The activists voiced their message and concerns in front of Flint City Hall on Tuesday. They say the effort is all about justice for residents in the city of Flint.

”We pay the highest rates in the nation for water, and we need a water affordability plan yesterday,” said Clair McClinton, a Flint water activist.

The small but mighty crowd brought a big message to the Flint City Council and Mayor Sheldon Neeley.

“They’re looking for some relief from these oppressive water rates,” McClinton said. “The other petition we have is to ban water shutoffs permanently.”

But the spoken word only goes so far. It’s why these petitions have the signatures of more than 500 residents from all nine wards in the city wanting justice, change and restoration of trust.

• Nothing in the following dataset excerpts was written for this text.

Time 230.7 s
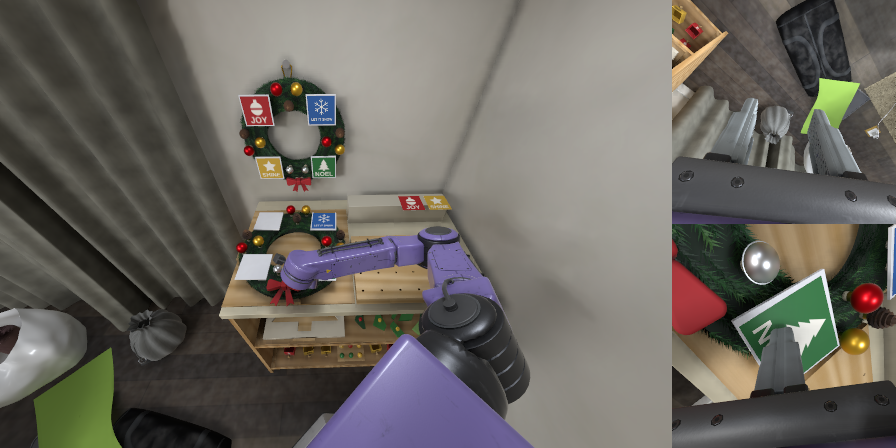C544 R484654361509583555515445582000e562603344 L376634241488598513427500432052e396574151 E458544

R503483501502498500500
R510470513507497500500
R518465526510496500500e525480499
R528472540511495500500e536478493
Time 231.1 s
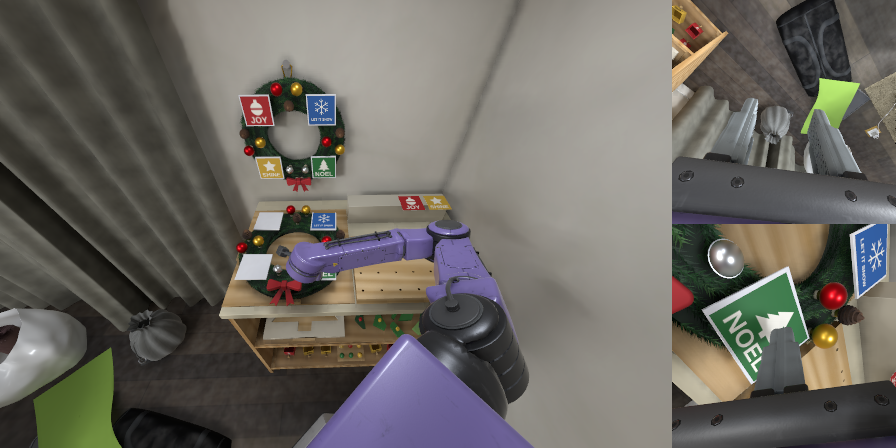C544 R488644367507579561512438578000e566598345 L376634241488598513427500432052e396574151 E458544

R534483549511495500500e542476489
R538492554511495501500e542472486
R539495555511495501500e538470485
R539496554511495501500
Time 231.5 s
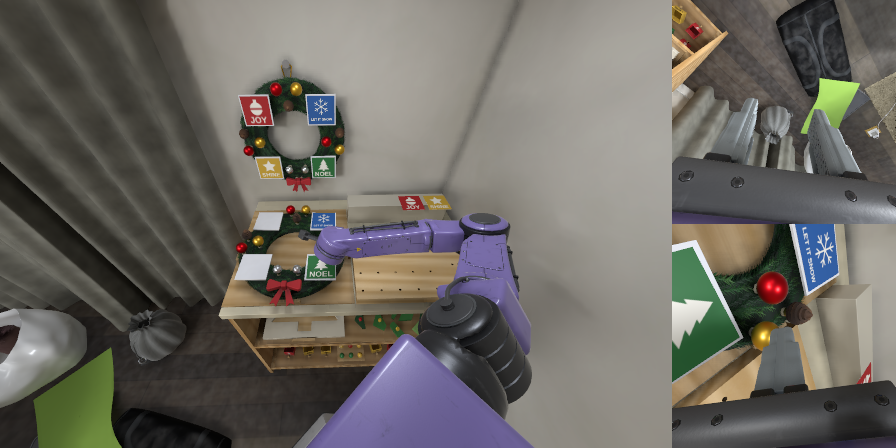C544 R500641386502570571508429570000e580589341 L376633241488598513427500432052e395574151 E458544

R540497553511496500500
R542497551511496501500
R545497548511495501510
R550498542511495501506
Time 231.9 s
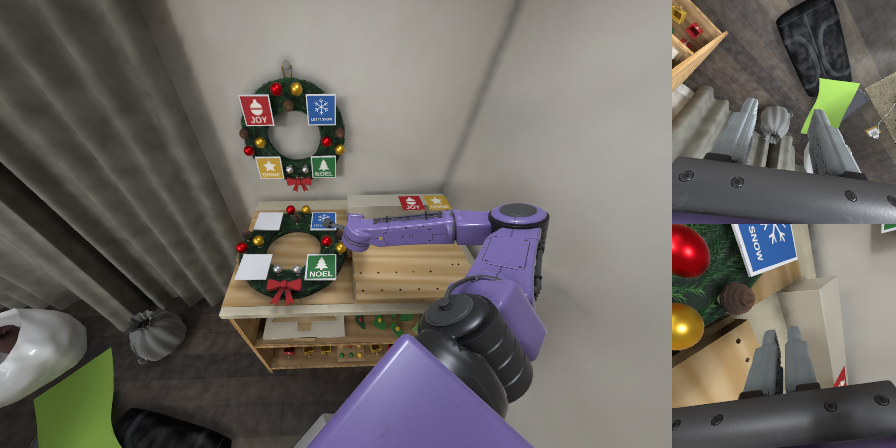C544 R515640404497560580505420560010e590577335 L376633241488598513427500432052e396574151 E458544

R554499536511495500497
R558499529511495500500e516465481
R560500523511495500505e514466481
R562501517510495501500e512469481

“We have watched and seen millions and millions of dollars come into this town and never reached the residents,” McClinton said.

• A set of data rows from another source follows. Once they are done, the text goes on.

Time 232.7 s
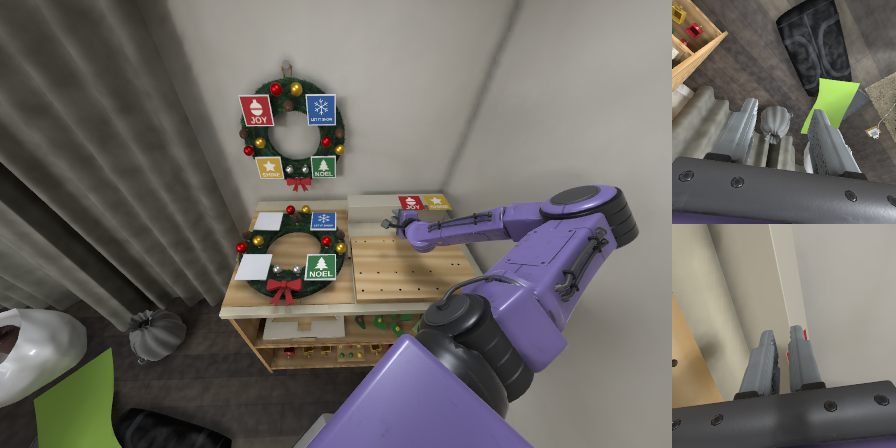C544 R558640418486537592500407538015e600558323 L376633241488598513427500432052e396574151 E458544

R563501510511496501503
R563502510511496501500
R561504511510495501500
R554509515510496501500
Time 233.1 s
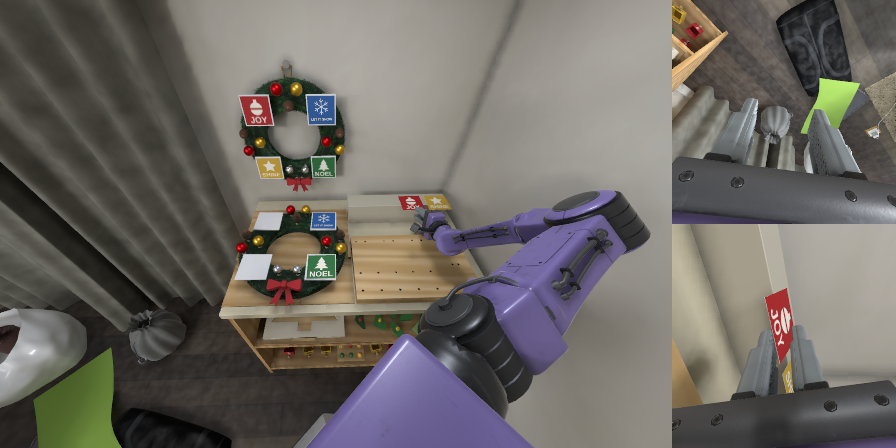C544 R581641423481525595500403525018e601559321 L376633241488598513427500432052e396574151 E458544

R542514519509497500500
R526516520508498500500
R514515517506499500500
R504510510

Neeley said he’s not opposed to the activists’ message of making water ore affordable for Flint residents.

“I have not cut anyone’s water off due to lack of payments since I’ve been here for almost two years now,” he said. “This kind of thing probably should have been done many years ago.”

As for the water affordability plan, Neeley said the city is involved in an affordability study that eventually will determine a flat rate for water that all residents would pay. But he could not give a specific time frame for how soon that could come to fruition.

“We have a commodity. Commodities cost. But what is that cost going to be, and what’s going to be fair and affordable to residents inside the city of Flint?” Neeley said.

Activists hope the signed petitions will get the attention of Neeley and city council members so the two goals will become city ordinances. Many residents and water activists plan to attend upcoming council meetings to address the petitions.